The New Town

St Andrew Square

Little of the original character of the first square to be built in Craig's New Town remains, although the houses along the north side give a rough idea of what it all would have looked like. The rest of the square has been largely swallowed up in grandiose financial institutions. However, the exterior of the elegant Palladian country house which is now the Royal Bank of Scotland's headquarters would still just about be recognisable to its 18th-century owner, Sir Laurence Dundas, Commissary-General in the British Army. In 1774 he pipped the City council to the post by buying this site before they could build St Andrew's Church here (forcing the church to be built on George Street, see below). Inside, the building has been much altered, but it's worth going in to see the starry 19th-century dome in the telling room. The reckless Sir Laurence later lost the house one night in a bet, but, rather than move out, built his creditor another house in Drummond Place.

The 150ft column in the middle of the square dominates its surroundings as surely as the man on top held the reins of power in late 18th-century Scotland. This was Henry Dundas, first Viscount Melville, dubbed 'Harry IX, uncrowned King of Scotland' and described by Cockburn as 'the absolute dictator of Scotland'. He was Prime Minister William Pitt's right-hand man, keeping rigorous control over the voting of peers into Westminster, and wielding the kind of power that was only finally done away with by the 19th-century reform acts. The column, modelled on Trajan's in Rome, was put up in 1823, some two decades before Nelson's in London.

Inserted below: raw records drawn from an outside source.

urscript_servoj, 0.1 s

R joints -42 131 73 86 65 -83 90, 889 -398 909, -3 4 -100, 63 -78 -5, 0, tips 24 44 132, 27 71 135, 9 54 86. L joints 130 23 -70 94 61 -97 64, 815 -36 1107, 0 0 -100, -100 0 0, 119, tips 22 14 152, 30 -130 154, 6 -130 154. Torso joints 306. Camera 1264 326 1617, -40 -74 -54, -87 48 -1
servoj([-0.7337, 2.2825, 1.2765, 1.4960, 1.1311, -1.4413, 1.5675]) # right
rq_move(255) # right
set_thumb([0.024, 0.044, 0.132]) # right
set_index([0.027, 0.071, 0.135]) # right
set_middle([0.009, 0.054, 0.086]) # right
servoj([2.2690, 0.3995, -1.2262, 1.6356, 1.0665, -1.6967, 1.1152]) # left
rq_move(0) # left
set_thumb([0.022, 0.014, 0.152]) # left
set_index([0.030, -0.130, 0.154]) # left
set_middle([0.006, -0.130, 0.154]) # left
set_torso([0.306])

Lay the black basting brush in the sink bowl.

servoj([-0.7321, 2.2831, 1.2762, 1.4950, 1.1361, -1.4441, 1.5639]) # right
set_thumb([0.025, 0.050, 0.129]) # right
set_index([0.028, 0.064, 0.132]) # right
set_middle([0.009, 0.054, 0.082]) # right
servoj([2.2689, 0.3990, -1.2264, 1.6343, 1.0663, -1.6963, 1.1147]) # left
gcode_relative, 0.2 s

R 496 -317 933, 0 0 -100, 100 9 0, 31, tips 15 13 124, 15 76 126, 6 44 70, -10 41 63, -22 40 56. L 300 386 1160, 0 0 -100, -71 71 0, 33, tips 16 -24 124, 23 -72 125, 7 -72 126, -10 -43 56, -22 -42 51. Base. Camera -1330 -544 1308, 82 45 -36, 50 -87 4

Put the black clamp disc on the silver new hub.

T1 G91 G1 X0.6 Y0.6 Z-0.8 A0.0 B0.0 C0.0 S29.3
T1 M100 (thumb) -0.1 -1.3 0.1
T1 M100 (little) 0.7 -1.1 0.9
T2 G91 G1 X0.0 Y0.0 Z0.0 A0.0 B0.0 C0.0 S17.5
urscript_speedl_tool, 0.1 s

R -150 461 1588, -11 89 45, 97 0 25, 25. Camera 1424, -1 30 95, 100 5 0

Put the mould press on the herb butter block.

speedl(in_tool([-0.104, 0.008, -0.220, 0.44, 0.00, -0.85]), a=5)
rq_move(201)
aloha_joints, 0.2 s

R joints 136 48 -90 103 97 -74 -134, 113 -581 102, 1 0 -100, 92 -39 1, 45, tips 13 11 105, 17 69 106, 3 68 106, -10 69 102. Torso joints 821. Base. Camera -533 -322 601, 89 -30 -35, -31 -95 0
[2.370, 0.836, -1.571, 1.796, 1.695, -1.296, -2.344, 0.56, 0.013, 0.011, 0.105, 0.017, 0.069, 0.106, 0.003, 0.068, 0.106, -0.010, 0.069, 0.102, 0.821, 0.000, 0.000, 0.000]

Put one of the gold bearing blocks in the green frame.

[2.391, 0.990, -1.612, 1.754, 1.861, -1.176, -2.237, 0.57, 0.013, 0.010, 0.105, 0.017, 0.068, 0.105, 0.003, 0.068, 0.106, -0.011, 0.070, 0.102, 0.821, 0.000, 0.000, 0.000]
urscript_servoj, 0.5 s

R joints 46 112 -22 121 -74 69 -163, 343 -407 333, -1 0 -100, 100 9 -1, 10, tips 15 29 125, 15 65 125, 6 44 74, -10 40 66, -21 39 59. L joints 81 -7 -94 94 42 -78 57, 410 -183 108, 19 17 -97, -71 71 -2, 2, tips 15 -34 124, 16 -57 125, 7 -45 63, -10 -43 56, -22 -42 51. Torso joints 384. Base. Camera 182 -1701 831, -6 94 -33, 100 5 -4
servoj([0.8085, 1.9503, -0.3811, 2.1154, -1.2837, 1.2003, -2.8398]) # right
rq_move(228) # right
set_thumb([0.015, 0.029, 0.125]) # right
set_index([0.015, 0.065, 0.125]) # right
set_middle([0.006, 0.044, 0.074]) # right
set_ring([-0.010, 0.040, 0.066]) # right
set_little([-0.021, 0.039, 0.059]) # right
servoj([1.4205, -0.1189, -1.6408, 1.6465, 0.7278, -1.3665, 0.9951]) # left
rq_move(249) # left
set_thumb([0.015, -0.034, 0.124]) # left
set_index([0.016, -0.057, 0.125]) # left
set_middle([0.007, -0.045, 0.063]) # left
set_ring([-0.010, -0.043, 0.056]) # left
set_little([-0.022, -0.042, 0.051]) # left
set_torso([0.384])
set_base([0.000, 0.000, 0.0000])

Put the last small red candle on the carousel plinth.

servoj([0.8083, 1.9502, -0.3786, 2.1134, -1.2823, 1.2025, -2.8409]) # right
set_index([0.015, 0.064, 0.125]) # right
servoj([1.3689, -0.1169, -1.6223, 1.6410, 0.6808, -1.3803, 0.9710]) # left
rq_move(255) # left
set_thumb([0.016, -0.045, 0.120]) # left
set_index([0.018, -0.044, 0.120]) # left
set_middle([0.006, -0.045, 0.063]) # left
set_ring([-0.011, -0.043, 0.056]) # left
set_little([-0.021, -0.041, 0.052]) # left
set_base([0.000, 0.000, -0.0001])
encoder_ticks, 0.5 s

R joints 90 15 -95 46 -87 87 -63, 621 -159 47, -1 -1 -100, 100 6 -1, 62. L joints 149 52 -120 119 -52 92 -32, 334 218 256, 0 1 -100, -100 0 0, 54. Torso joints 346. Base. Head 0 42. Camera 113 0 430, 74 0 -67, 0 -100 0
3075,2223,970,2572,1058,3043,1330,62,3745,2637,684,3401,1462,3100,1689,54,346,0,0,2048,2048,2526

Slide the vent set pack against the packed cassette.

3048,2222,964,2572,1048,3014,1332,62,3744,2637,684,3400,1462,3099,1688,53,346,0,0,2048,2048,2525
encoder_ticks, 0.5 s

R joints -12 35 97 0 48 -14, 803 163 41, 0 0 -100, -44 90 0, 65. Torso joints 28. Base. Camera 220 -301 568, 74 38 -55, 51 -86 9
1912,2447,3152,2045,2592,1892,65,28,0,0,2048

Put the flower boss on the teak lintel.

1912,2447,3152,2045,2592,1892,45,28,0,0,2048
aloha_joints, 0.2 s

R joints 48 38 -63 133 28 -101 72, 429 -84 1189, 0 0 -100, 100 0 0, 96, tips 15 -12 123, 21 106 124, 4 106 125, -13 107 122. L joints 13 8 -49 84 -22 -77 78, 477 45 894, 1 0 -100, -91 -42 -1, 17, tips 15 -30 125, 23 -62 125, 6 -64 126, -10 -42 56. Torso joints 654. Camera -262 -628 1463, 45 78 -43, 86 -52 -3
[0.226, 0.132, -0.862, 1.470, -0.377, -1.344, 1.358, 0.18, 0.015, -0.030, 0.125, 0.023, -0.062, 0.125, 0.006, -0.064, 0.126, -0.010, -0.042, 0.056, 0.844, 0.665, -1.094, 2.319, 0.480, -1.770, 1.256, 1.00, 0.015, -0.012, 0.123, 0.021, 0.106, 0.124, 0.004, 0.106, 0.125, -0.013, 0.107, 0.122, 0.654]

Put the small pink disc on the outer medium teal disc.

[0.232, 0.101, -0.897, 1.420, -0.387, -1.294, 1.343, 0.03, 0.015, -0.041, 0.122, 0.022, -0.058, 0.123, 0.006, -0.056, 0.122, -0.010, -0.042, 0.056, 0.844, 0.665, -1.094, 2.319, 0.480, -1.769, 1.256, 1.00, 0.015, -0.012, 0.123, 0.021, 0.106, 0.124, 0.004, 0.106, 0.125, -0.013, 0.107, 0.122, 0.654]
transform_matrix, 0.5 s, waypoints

The six elongated figures on top of the Bank of Scotland, next door to its rival, represent Navigation, Commerce, Manufacture, Art, Science and Agriculture, the interests at the time of the British Linen Bank, who commissioned the building in 1846. Heading clockwise round the square, past another antique tiled bar called Tiles, you will find a plaque on the wall at No.21, in South St David Street, which marks the place where David Hume's new house once stood. One of the first to move into the New Town, the mild-mannered philosopher is supposed to have taken it in good part when the daughter of a judge graffitied his wall with 'St David'. He replied that many a worse man had been canonised, and the name has stuck for the street. It's ironic that this house was later where the first meetings of the Bible Society of Scotland were held.

Walk around St Andrew Square and continue west down George Street.

George Street

As you walk you will be keeping pace more or less with the order of the first New Town's development: the first cross-street, Hanover Street, was begun in 1784; the second, Frederick Street, in 1786; and the third, Castle Street, six Years later.

One of the joys of George Street is the changing panorama. Like a beacon at the far end of the street you can see the green dome of West Register House in Charlotte Square, which you will see up close near the end of this walk (see p. 146). Looking south, Hanover Street presents the extraordinary picture of the Royal Scottish Academy backed up by the Assembly Hall's twin towers and the spire of the Highland Tolbooth Kirk. To the north, the New Town slopes down to the Firth of Forth and the hills of Fife beyond, a view enhanced at Frederick Street by Playfair's church of St Stephen.